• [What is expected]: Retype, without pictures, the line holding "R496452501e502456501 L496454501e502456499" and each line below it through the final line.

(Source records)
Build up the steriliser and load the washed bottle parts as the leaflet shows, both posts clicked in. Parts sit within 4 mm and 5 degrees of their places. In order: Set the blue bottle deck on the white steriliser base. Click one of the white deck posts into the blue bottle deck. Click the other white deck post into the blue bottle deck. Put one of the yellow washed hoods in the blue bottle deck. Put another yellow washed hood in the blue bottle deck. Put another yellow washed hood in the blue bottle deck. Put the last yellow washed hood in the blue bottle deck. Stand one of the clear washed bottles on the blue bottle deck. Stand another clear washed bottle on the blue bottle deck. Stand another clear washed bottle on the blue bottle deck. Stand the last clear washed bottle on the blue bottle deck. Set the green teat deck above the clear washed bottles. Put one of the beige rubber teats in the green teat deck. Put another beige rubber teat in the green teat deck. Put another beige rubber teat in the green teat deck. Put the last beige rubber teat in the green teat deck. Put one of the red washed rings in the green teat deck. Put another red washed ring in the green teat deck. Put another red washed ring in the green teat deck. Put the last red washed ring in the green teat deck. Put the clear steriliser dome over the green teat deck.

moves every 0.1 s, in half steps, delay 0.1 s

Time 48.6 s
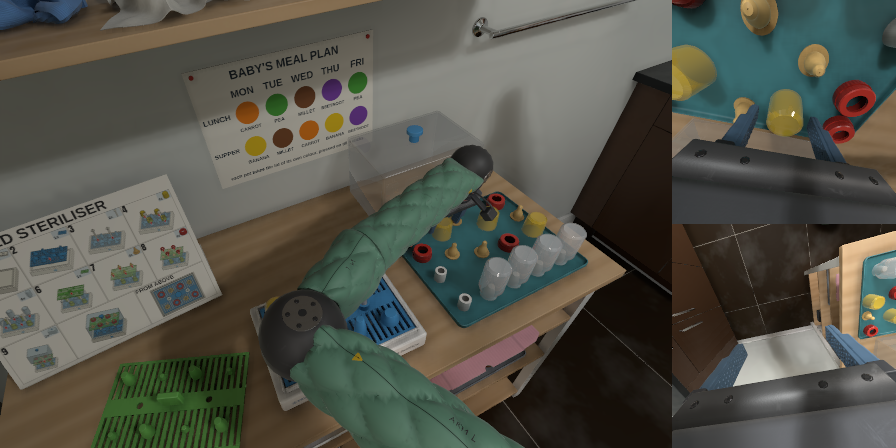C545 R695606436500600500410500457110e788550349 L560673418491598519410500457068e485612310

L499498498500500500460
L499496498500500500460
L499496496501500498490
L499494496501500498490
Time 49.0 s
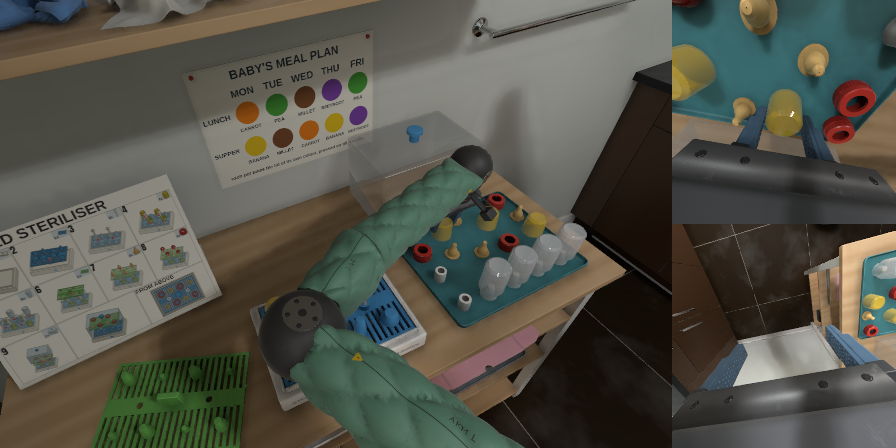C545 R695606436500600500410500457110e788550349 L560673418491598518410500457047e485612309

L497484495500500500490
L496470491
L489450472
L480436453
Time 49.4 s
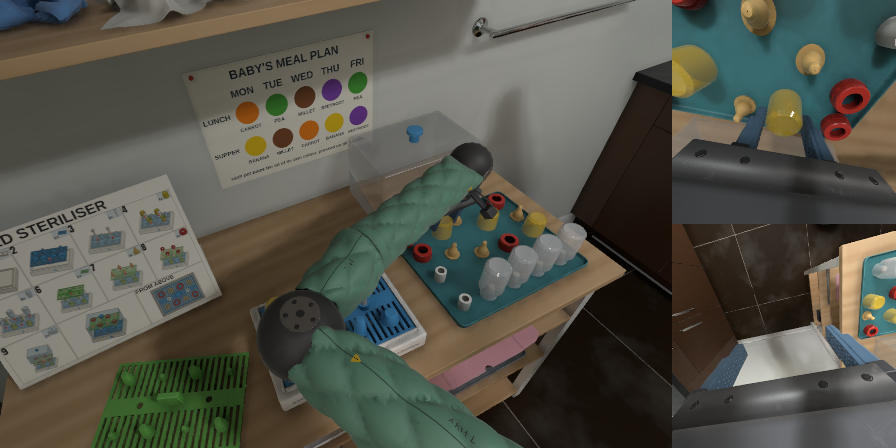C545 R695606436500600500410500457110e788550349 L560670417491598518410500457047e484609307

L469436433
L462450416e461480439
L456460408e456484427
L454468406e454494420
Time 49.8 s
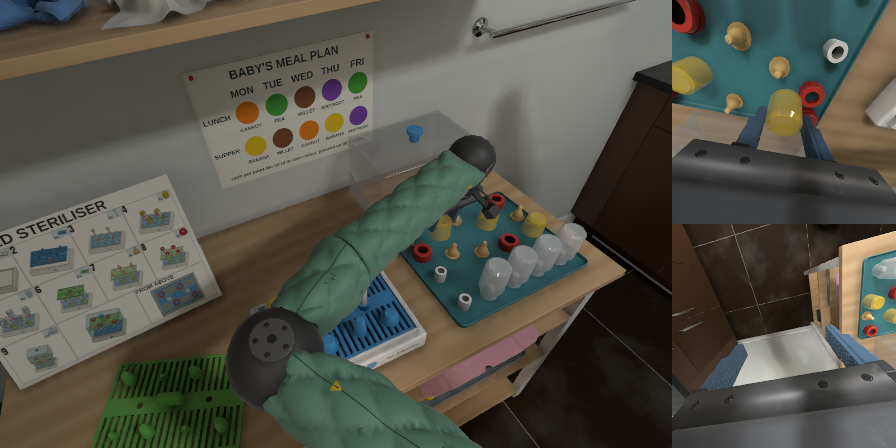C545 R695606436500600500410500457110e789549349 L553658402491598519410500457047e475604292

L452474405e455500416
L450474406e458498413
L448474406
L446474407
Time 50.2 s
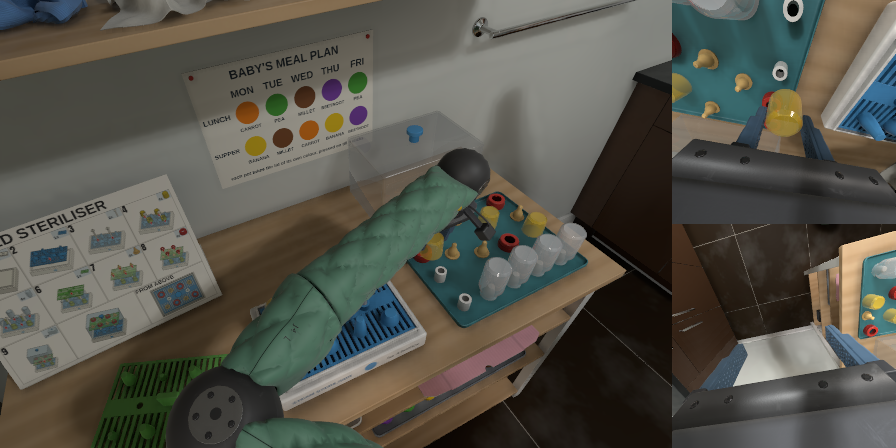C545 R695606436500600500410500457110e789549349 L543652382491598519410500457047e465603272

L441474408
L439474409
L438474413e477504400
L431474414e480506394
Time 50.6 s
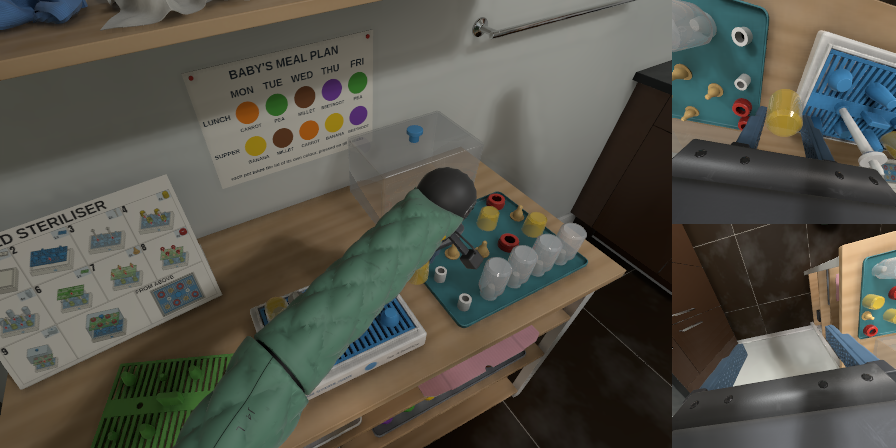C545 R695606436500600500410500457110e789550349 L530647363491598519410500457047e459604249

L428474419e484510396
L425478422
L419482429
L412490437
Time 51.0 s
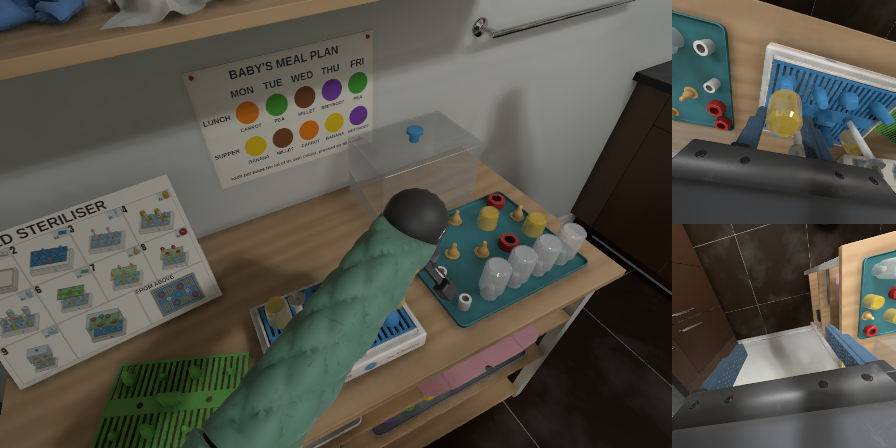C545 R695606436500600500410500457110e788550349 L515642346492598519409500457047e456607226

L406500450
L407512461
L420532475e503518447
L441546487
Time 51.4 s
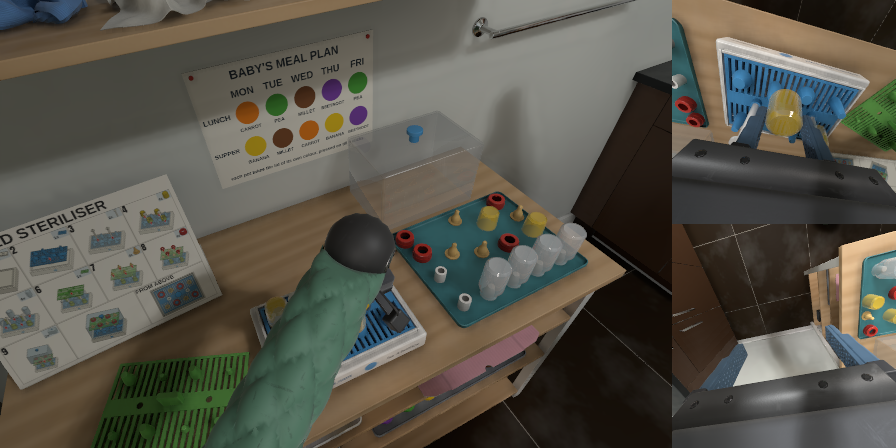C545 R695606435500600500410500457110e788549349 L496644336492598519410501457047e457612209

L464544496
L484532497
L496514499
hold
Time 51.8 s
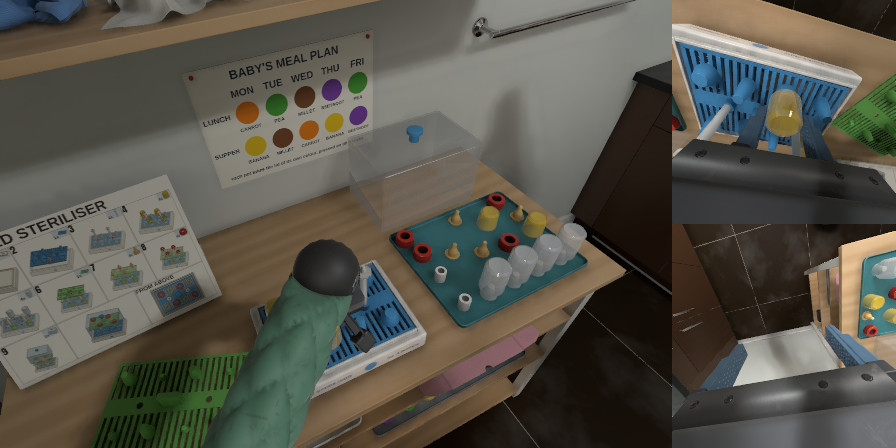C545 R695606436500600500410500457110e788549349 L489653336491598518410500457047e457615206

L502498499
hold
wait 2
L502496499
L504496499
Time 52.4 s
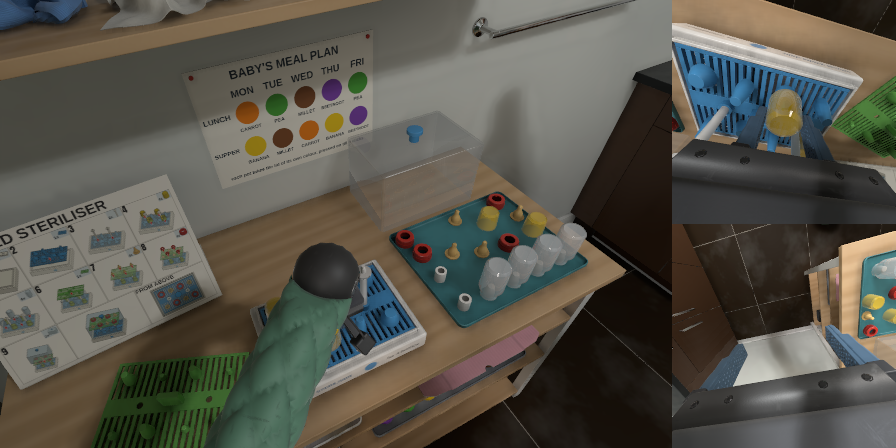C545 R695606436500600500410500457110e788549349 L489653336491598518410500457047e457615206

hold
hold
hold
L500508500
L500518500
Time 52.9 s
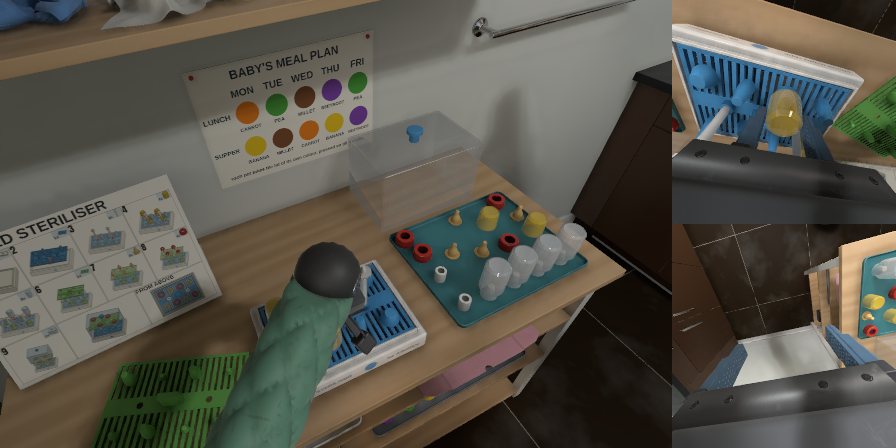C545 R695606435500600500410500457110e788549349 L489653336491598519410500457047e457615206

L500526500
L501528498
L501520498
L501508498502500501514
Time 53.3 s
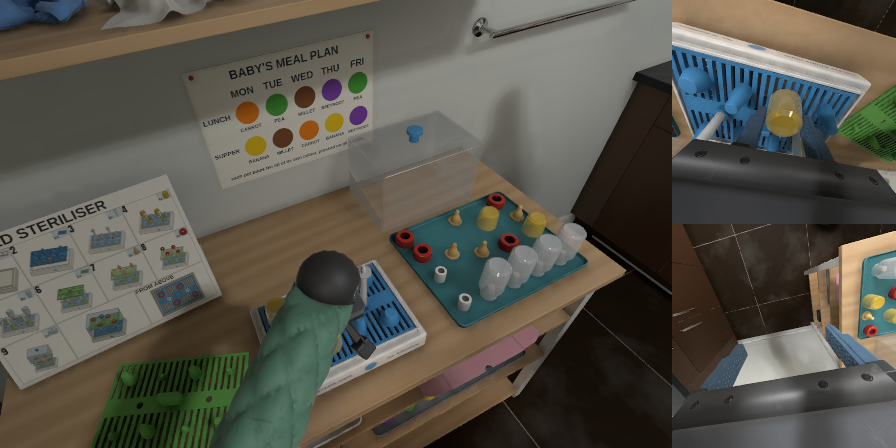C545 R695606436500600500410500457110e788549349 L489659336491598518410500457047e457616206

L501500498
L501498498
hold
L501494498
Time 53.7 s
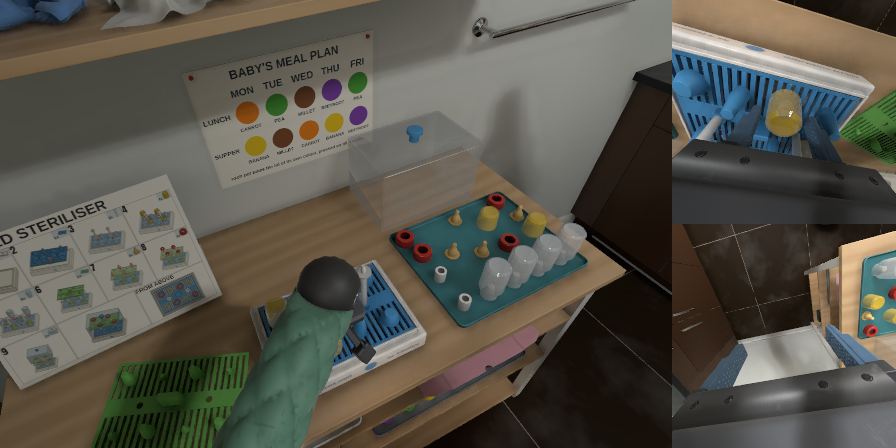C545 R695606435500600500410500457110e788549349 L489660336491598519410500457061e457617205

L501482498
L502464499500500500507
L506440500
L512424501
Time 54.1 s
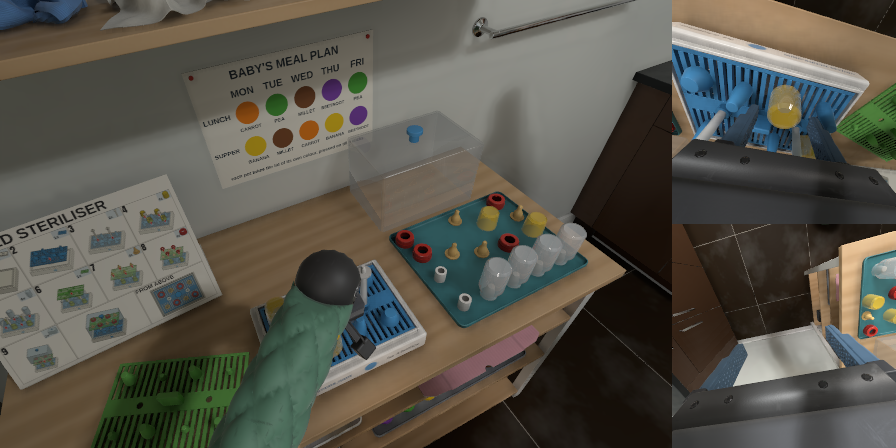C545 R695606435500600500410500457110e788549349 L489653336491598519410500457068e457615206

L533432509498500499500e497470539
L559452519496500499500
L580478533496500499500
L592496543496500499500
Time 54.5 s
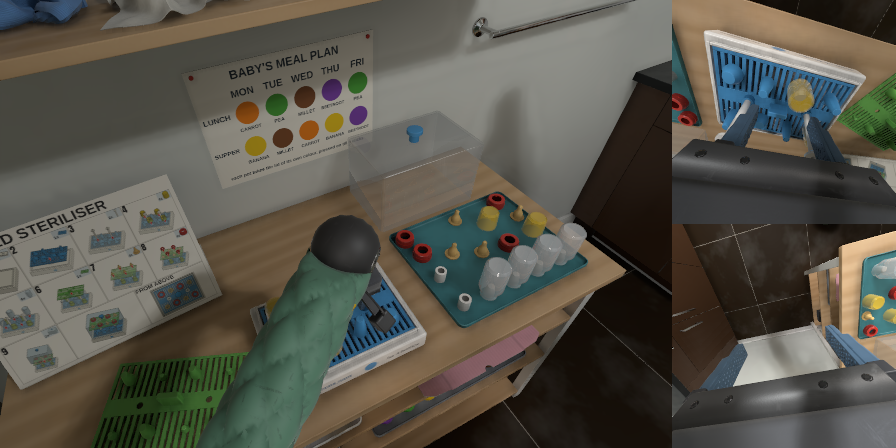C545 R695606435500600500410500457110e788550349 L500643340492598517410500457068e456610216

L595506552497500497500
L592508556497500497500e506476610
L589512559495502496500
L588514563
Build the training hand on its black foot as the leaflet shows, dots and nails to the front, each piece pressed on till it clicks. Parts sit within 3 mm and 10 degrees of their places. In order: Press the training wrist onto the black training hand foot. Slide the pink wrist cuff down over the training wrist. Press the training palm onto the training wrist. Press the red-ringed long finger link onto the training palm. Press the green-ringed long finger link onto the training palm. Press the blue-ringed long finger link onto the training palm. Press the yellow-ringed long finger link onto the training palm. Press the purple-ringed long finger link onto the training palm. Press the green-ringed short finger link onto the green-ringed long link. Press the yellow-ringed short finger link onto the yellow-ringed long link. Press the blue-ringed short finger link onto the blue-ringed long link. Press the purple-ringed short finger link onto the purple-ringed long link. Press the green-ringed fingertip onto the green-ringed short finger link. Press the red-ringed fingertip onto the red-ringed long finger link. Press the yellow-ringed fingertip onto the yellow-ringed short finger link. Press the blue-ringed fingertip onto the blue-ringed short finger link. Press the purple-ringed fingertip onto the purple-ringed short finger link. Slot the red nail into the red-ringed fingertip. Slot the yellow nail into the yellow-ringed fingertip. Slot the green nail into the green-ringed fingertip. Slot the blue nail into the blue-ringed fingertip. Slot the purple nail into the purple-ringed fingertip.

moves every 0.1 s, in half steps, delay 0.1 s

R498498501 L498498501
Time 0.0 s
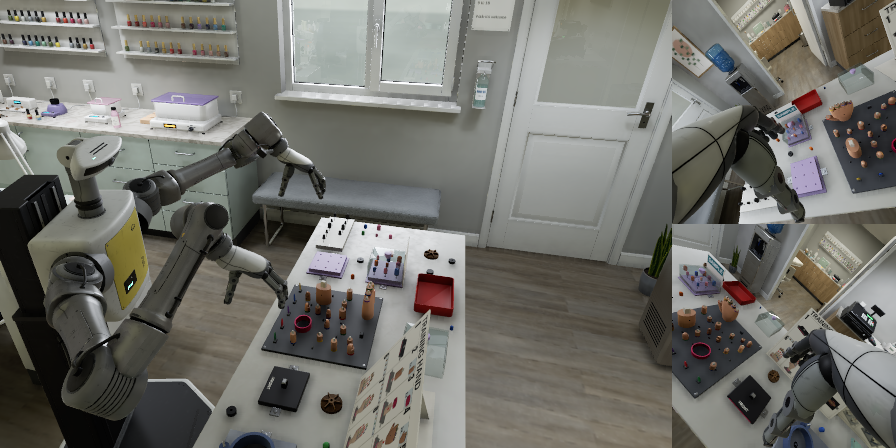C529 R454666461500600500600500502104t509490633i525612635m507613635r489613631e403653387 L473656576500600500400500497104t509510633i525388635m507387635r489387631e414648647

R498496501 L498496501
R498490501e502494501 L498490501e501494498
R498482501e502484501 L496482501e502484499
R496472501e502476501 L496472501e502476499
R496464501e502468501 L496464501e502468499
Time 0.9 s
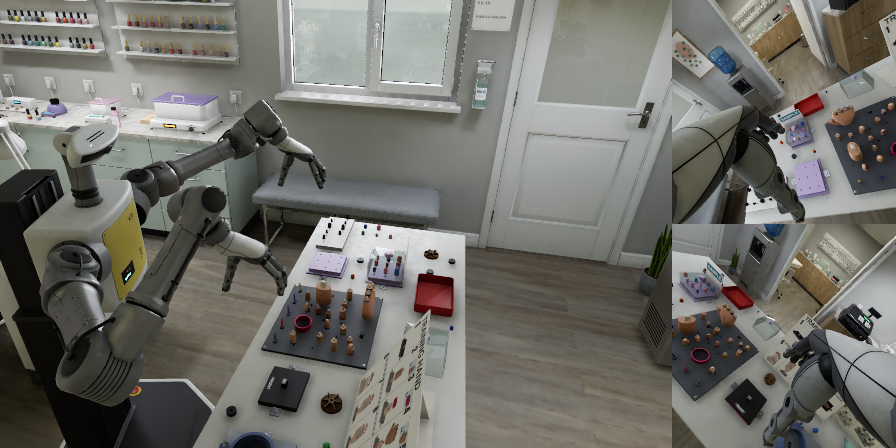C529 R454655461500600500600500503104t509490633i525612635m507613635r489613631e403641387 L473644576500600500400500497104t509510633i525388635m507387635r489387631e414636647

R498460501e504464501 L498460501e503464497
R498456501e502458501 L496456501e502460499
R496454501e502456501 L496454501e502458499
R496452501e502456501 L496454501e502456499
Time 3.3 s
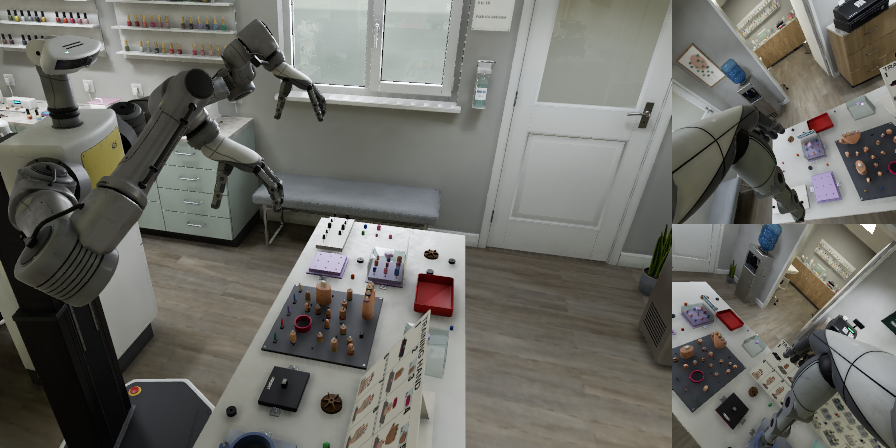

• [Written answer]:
R496452501e502456501 L496454501e502456499
Time 3.3 s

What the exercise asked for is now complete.